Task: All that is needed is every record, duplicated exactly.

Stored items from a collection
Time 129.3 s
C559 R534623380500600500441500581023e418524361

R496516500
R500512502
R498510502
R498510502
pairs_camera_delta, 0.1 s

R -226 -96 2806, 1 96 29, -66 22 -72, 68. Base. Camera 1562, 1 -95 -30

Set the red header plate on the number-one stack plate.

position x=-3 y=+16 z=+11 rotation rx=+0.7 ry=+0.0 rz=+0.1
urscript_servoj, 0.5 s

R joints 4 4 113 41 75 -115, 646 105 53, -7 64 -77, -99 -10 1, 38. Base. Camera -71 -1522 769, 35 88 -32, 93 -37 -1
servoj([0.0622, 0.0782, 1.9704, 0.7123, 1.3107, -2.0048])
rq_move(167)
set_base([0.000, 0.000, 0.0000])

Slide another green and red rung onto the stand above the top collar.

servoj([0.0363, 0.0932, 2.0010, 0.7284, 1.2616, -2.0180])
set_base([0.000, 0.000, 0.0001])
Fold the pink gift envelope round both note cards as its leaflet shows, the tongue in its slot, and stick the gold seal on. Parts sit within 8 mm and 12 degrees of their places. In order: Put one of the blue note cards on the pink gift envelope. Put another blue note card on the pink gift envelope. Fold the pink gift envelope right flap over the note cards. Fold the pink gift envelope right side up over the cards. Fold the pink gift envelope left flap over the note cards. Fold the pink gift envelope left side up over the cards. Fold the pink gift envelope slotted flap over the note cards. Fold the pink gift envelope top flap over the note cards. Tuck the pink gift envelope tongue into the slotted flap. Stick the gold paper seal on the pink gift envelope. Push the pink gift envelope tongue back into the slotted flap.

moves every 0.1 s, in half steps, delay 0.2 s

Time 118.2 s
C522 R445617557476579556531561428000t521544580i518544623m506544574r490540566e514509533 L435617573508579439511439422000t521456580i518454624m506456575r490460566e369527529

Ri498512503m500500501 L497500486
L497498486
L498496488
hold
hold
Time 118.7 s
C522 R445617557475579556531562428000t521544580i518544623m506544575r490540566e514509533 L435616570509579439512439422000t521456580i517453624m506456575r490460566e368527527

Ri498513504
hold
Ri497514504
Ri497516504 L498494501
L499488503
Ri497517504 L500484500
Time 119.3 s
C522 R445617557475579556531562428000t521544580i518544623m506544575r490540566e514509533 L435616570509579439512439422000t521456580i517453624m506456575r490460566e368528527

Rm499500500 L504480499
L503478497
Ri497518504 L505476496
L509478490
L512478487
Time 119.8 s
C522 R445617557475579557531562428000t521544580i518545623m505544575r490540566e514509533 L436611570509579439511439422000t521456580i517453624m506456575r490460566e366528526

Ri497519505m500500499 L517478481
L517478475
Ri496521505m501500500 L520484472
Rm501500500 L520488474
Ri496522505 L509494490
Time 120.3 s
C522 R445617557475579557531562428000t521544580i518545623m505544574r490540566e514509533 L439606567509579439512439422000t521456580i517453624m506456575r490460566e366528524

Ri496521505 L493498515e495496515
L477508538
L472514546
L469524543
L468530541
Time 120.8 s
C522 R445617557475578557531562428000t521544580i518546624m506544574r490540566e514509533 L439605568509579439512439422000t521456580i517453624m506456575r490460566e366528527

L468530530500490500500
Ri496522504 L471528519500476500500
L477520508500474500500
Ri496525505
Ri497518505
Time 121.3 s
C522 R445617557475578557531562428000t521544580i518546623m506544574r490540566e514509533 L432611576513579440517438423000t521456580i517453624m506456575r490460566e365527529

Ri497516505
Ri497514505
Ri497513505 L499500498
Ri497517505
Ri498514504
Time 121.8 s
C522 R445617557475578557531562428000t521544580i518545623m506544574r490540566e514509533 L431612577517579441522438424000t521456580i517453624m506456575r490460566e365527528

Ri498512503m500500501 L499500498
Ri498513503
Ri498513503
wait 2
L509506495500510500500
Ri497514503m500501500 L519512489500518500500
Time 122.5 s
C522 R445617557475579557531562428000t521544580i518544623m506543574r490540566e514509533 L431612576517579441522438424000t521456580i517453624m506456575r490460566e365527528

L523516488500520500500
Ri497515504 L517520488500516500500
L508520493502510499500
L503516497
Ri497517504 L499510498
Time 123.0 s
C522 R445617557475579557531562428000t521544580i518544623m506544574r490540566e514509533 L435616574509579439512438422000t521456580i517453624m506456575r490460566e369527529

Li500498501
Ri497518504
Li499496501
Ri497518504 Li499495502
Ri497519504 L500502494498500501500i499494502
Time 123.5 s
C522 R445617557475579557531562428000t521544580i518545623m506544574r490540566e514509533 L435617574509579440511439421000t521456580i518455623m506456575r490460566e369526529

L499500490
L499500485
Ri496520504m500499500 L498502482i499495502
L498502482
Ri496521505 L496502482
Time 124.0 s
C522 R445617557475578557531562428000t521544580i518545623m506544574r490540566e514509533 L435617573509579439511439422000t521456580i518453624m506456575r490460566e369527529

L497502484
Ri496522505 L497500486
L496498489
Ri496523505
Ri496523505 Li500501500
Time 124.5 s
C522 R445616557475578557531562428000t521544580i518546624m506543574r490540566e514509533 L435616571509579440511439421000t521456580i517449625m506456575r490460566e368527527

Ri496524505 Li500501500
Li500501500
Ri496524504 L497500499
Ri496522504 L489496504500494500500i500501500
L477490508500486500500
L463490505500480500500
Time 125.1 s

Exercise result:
Time 129.3 s
C559 R534623380500600500441500581023e418524361

R496516500
R500512502
R498510502
R498510502
pairs_camera_delta, 0.1 s

R -226 -96 2806, 1 96 29, -66 22 -72, 68. Base. Camera 1562, 1 -95 -30

Set the red header plate on the number-one stack plate.

position x=-3 y=+16 z=+11 rotation rx=+0.7 ry=+0.0 rz=+0.1
urscript_servoj, 0.5 s

R joints 4 4 113 41 75 -115, 646 105 53, -7 64 -77, -99 -10 1, 38. Base. Camera -71 -1522 769, 35 88 -32, 93 -37 -1
servoj([0.0622, 0.0782, 1.9704, 0.7123, 1.3107, -2.0048])
rq_move(167)
set_base([0.000, 0.000, 0.0000])

Slide another green and red rung onto the stand above the top collar.

servoj([0.0363, 0.0932, 2.0010, 0.7284, 1.2616, -2.0180])
set_base([0.000, 0.000, 0.0001])
Fold the pink gift envelope round both note cards as its leaflet shows, the tongue in its slot, and stick the gold seal on. Parts sit within 8 mm and 12 degrees of their places. In order: Put one of the blue note cards on the pink gift envelope. Put another blue note card on the pink gift envelope. Fold the pink gift envelope right flap over the note cards. Fold the pink gift envelope right side up over the cards. Fold the pink gift envelope left flap over the note cards. Fold the pink gift envelope left side up over the cards. Fold the pink gift envelope slotted flap over the note cards. Fold the pink gift envelope top flap over the note cards. Tuck the pink gift envelope tongue into the slotted flap. Stick the gold paper seal on the pink gift envelope. Push the pink gift envelope tongue back into the slotted flap.

moves every 0.1 s, in half steps, delay 0.2 s

Time 118.2 s
C522 R445617557476579556531561428000t521544580i518544623m506544574r490540566e514509533 L435617573508579439511439422000t521456580i518454624m506456575r490460566e369527529

Ri498512503m500500501 L497500486
L497498486
L498496488
hold
hold
Time 118.7 s
C522 R445617557475579556531562428000t521544580i518544623m506544575r490540566e514509533 L435616570509579439512439422000t521456580i517453624m506456575r490460566e368527527

Ri498513504
hold
Ri497514504
Ri497516504 L498494501
L499488503
Ri497517504 L500484500
Time 119.3 s
C522 R445617557475579556531562428000t521544580i518544623m506544575r490540566e514509533 L435616570509579439512439422000t521456580i517453624m506456575r490460566e368528527

Rm499500500 L504480499
L503478497
Ri497518504 L505476496
L509478490
L512478487
Time 119.8 s
C522 R445617557475579557531562428000t521544580i518545623m505544575r490540566e514509533 L436611570509579439511439422000t521456580i517453624m506456575r490460566e366528526

Ri497519505m500500499 L517478481
L517478475
Ri496521505m501500500 L520484472
Rm501500500 L520488474
Ri496522505 L509494490
Time 120.3 s
C522 R445617557475579557531562428000t521544580i518545623m505544574r490540566e514509533 L439606567509579439512439422000t521456580i517453624m506456575r490460566e366528524

Ri496521505 L493498515e495496515
L477508538
L472514546
L469524543
L468530541
Time 120.8 s
C522 R445617557475578557531562428000t521544580i518546624m506544574r490540566e514509533 L439605568509579439512439422000t521456580i517453624m506456575r490460566e366528527

L468530530500490500500
Ri496522504 L471528519500476500500
L477520508500474500500
Ri496525505
Ri497518505
Time 121.3 s
C522 R445617557475578557531562428000t521544580i518546623m506544574r490540566e514509533 L432611576513579440517438423000t521456580i517453624m506456575r490460566e365527529

Ri497516505
Ri497514505
Ri497513505 L499500498
Ri497517505
Ri498514504
Time 121.8 s
C522 R445617557475578557531562428000t521544580i518545623m506544574r490540566e514509533 L431612577517579441522438424000t521456580i517453624m506456575r490460566e365527528

Ri498512503m500500501 L499500498
Ri498513503
Ri498513503
wait 2
L509506495500510500500
Ri497514503m500501500 L519512489500518500500
Time 122.5 s
C522 R445617557475579557531562428000t521544580i518544623m506543574r490540566e514509533 L431612576517579441522438424000t521456580i517453624m506456575r490460566e365527528

L523516488500520500500
Ri497515504 L517520488500516500500
L508520493502510499500
L503516497
Ri497517504 L499510498
Time 123.0 s
C522 R445617557475579557531562428000t521544580i518544623m506544574r490540566e514509533 L435616574509579439512438422000t521456580i517453624m506456575r490460566e369527529

Li500498501
Ri497518504
Li499496501
Ri497518504 Li499495502
Ri497519504 L500502494498500501500i499494502
Time 123.5 s
C522 R445617557475579557531562428000t521544580i518545623m506544574r490540566e514509533 L435617574509579440511439421000t521456580i518455623m506456575r490460566e369526529

L499500490
L499500485
Ri496520504m500499500 L498502482i499495502
L498502482
Ri496521505 L496502482
Time 124.0 s
C522 R445617557475578557531562428000t521544580i518545623m506544574r490540566e514509533 L435617573509579439511439422000t521456580i518453624m506456575r490460566e369527529

L497502484
Ri496522505 L497500486
L496498489
Ri496523505
Ri496523505 Li500501500
Time 124.5 s
C522 R445616557475578557531562428000t521544580i518546624m506543574r490540566e514509533 L435616571509579440511439421000t521456580i517449625m506456575r490460566e368527527

Ri496524505 Li500501500
Li500501500
Ri496524504 L497500499
Ri496522504 L489496504500494500500i500501500
L477490508500486500500
L463490505500480500500
Time 125.1 s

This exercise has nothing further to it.